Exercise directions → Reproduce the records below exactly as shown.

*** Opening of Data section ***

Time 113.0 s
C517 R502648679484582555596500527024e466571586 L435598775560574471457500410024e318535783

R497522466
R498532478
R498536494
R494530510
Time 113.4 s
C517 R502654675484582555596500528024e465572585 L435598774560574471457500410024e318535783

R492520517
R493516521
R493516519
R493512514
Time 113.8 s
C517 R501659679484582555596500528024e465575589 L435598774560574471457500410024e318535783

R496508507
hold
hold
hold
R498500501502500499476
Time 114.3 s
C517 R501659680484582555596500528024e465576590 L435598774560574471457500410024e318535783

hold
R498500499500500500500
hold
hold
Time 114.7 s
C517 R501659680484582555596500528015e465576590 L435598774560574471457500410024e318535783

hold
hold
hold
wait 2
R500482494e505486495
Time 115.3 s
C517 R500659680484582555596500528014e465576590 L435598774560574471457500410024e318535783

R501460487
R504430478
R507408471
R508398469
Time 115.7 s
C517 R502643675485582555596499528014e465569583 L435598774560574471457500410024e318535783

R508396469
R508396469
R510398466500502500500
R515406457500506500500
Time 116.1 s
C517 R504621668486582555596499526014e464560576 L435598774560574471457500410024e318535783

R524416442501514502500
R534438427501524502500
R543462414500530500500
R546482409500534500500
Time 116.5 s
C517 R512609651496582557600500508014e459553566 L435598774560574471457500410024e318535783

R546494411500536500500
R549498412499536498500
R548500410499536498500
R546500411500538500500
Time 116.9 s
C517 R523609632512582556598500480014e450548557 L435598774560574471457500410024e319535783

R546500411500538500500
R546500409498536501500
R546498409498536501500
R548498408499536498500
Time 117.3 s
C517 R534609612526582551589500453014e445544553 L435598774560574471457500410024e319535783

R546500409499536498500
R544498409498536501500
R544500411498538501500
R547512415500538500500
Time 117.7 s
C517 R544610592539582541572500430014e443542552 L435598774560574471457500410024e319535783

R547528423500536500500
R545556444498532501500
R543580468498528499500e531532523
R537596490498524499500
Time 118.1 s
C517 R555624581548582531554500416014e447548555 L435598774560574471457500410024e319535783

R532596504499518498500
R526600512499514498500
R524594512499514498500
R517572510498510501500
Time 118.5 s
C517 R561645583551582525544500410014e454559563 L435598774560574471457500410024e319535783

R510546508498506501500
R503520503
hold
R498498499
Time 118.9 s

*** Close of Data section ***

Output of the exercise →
Time 113.0 s
C517 R502648679484582555596500527024e466571586 L435598775560574471457500410024e318535783

R497522466
R498532478
R498536494
R494530510
Time 113.4 s
C517 R502654675484582555596500528024e465572585 L435598774560574471457500410024e318535783

R492520517
R493516521
R493516519
R493512514
Time 113.8 s
C517 R501659679484582555596500528024e465575589 L435598774560574471457500410024e318535783

R496508507
hold
hold
hold
R498500501502500499476
Time 114.3 s
C517 R501659680484582555596500528024e465576590 L435598774560574471457500410024e318535783

hold
R498500499500500500500
hold
hold
Time 114.7 s
C517 R501659680484582555596500528015e465576590 L435598774560574471457500410024e318535783

hold
hold
hold
wait 2
R500482494e505486495
Time 115.3 s
C517 R500659680484582555596500528014e465576590 L435598774560574471457500410024e318535783

R501460487
R504430478
R507408471
R508398469
Time 115.7 s
C517 R502643675485582555596499528014e465569583 L435598774560574471457500410024e318535783

R508396469
R508396469
R510398466500502500500
R515406457500506500500
Time 116.1 s
C517 R504621668486582555596499526014e464560576 L435598774560574471457500410024e318535783

R524416442501514502500
R534438427501524502500
R543462414500530500500
R546482409500534500500
Time 116.5 s
C517 R512609651496582557600500508014e459553566 L435598774560574471457500410024e318535783

R546494411500536500500
R549498412499536498500
R548500410499536498500
R546500411500538500500
Time 116.9 s
C517 R523609632512582556598500480014e450548557 L435598774560574471457500410024e319535783

R546500411500538500500
R546500409498536501500
R546498409498536501500
R548498408499536498500
Time 117.3 s
C517 R534609612526582551589500453014e445544553 L435598774560574471457500410024e319535783

R546500409499536498500
R544498409498536501500
R544500411498538501500
R547512415500538500500
Time 117.7 s
C517 R544610592539582541572500430014e443542552 L435598774560574471457500410024e319535783

R547528423500536500500
R545556444498532501500
R543580468498528499500e531532523
R537596490498524499500
Time 118.1 s
C517 R555624581548582531554500416014e447548555 L435598774560574471457500410024e319535783

R532596504499518498500
R526600512499514498500
R524594512499514498500
R517572510498510501500
Time 118.5 s
C517 R561645583551582525544500410014e454559563 L435598774560574471457500410024e319535783

R510546508498506501500
R503520503
hold
R498498499
Time 118.9 s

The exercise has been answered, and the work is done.